I've tried to prove this theorem, which is very simple, but is a kind of practice for me.
Let $a,b$ be two positive integers. Therefore, if $a+b$ is a composite number, $frac(\frac{a}{l}) + frac(\frac{b}{l}) = 0$ or $frac(\frac{a}{l}) + frac(\frac{b}{l}) = 1$, for some $l \in \mathbb{N}$, $l \neq 1$.
My proof:
If $a+b$ is composite, there's some $l,k \in \mathbb{N}, 1<l $ such that ${a+b \over l}=k$. If we suppose $l$ is a factor of both $a,b$, $frac({a \over l})+ frac({b \over l}) = 0$. But, if we denote $a=c_al+d_a$ and $b=c_bl+d_b$, for $d_a,d_b \in \mathbb{Z_+^*};|d_a|,|d_b|<l$, then ${a+b \over l}={c_al+d_a+c_bl+d_b \over l}= c_a+c_b+{d_a+d_b \over l}$. Since ${a+b \over l}$ is an integer, ${d_a+d_b \over l}$ must be an integer too.
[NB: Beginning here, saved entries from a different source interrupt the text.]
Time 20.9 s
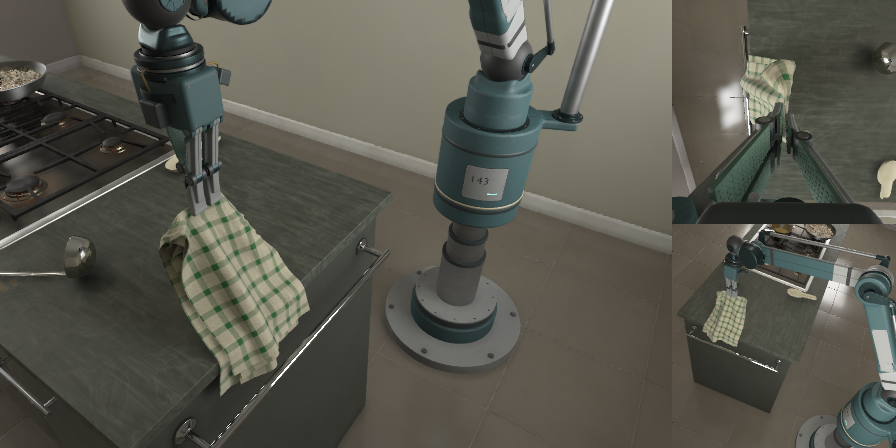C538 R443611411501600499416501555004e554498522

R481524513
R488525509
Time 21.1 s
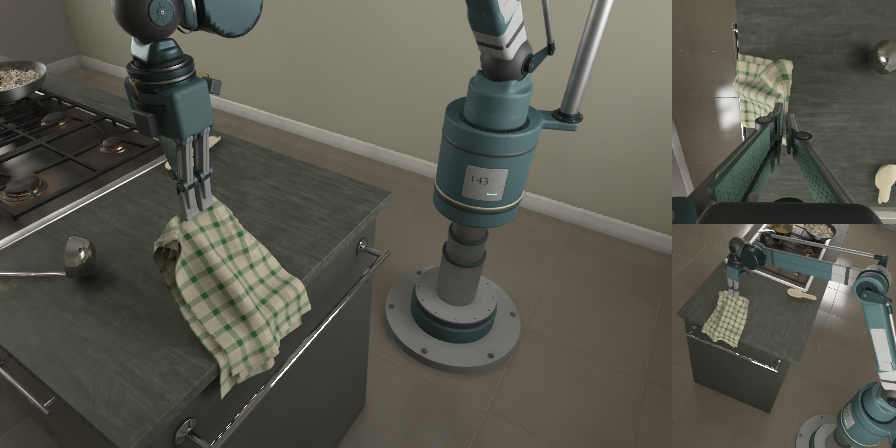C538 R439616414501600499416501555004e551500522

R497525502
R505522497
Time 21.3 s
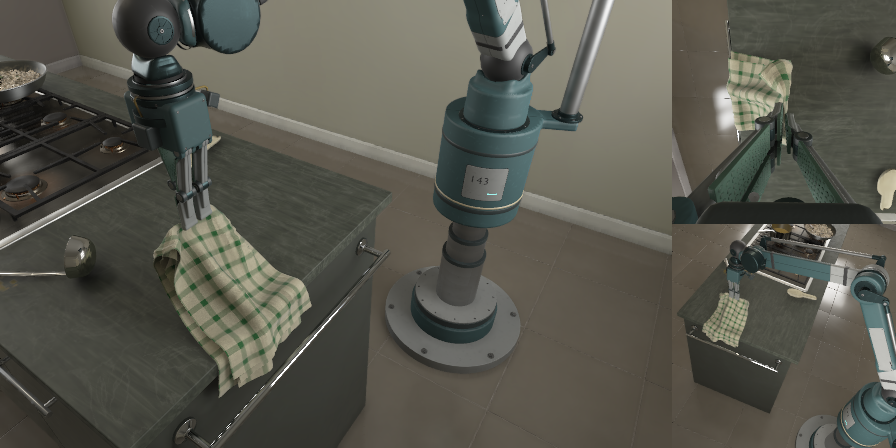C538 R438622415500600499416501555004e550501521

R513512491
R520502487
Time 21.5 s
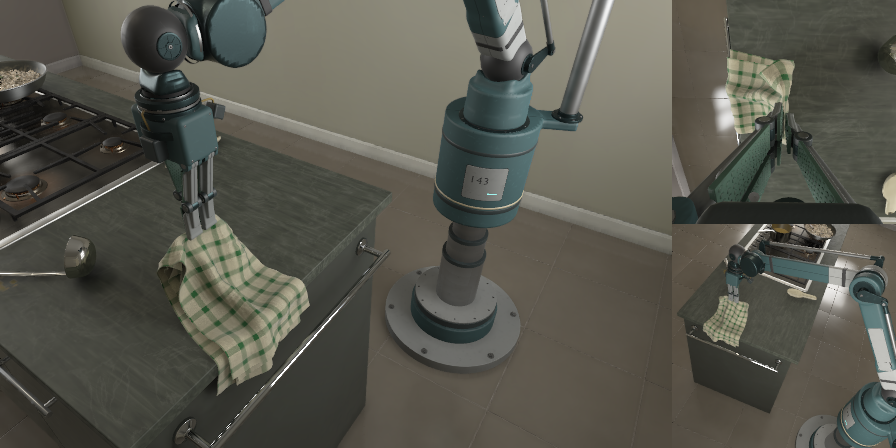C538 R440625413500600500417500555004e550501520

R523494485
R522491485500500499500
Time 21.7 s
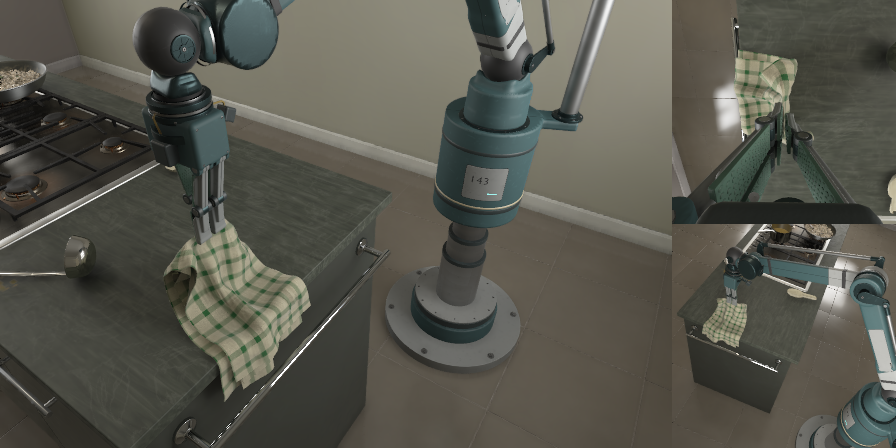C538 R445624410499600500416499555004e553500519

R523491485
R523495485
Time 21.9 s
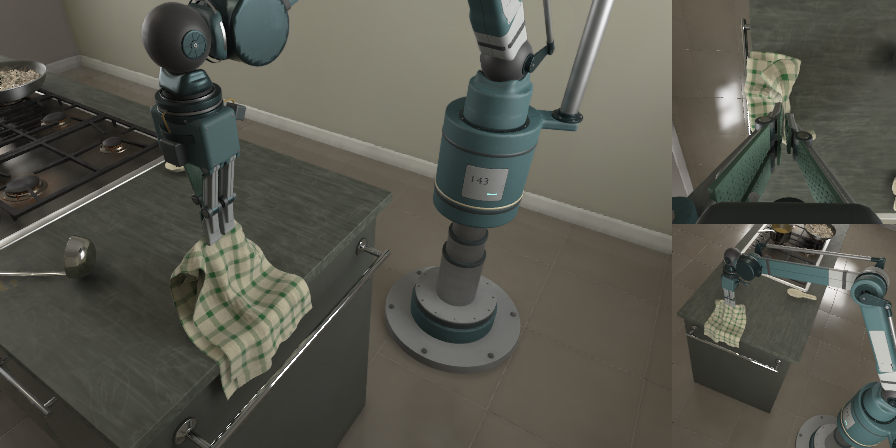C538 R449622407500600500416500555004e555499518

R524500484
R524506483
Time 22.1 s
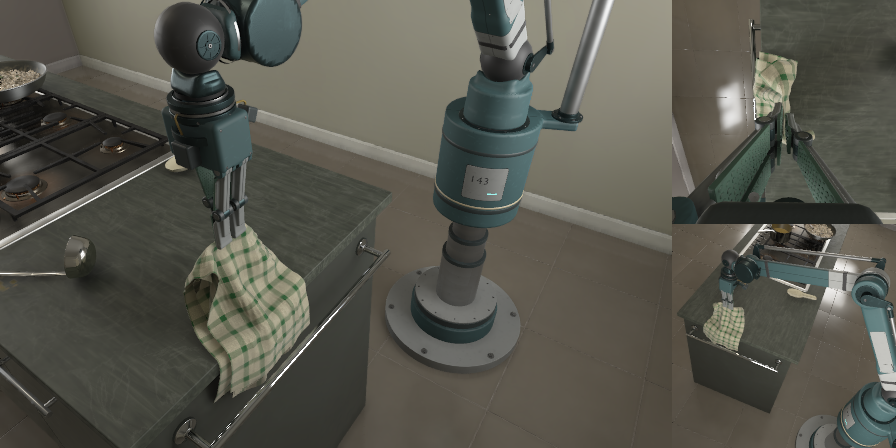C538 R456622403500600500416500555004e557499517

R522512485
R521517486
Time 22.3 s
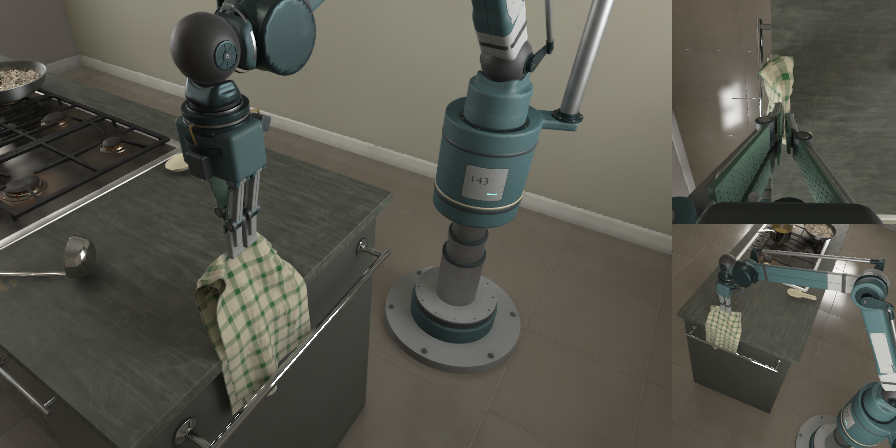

Here we have only two possibilites:${d_a+d_b \over l}=0$ or ${d_a+d_b \over l}= \pm 1$ (because $|d_a|,|d_b|<l$). From the first hypothesis, ${d_a+d_b \over l}=0 \iff {d_a \over l} = {-d_b \over l} \implies frac({d_a \over l}) = frac(-{d_b \over l}) \implies frac({d_a \over l})+frac({d_b \over l}) = 1 \implies frac(c_a+{d_a \over l})+frac(c_b+{d_b \over l}) = 1 \implies frac(a)+frac(b) = 1 $. From the second hypothesis, ${d_a+d_b \over l}= \pm 1 \iff {d_a \over l}= \pm 1 -{d_b \over l} \implies frac({d_a \over l})= frac(\pm 1 -{d_b \over l}) \implies frac({d_a \over l})= frac(-{d_b \over l}) \implies frac({d_a \over l})= 1-frac( {d_b \over l}) \implies frac({d_a \over l})+frac({d_b \over l}) = 1 \implies frac(c_a+{d_a \over l})+frac(c_b+{d_b \over l}) = 1 \implies frac(a)+frac(b) = 1$
Q.E.D.
Why $d_a,d_b \in \mathbb{Z_+^*}$ ?
$d_a,d_b \in \mathbb{N_+^*}$ is enough since $a,b \in \mathbb{N_+^*}$ and $c_a$ and $c_b$ can be equal to $0$.
Therefore $frac(\frac{d_a}{l}) + frac(\frac{d_b}{l}) = $$0$ or $1$ since $\frac{a+b}{l}$ is an integer and $0\leq d_a, d_b$
EDIT
Since $0\leq d_a, d_b< l$, $0\leq \frac{d_a}{l}< 1$ and $0\leq \frac{d_b}{l}< 1$ so $0\leq \frac{d_a}{l}+\frac{d_b}{l}< 2$ or $\frac{d_a+d_b}{l}=\frac{a+b}{l}-c_a-c_b$ is an integer so $\frac{d_a+d_b}{l}=0$ or $1$ and $frac(\frac{d_a}{l}) + frac(\frac{d_b}{l}) = $$0$ or $1$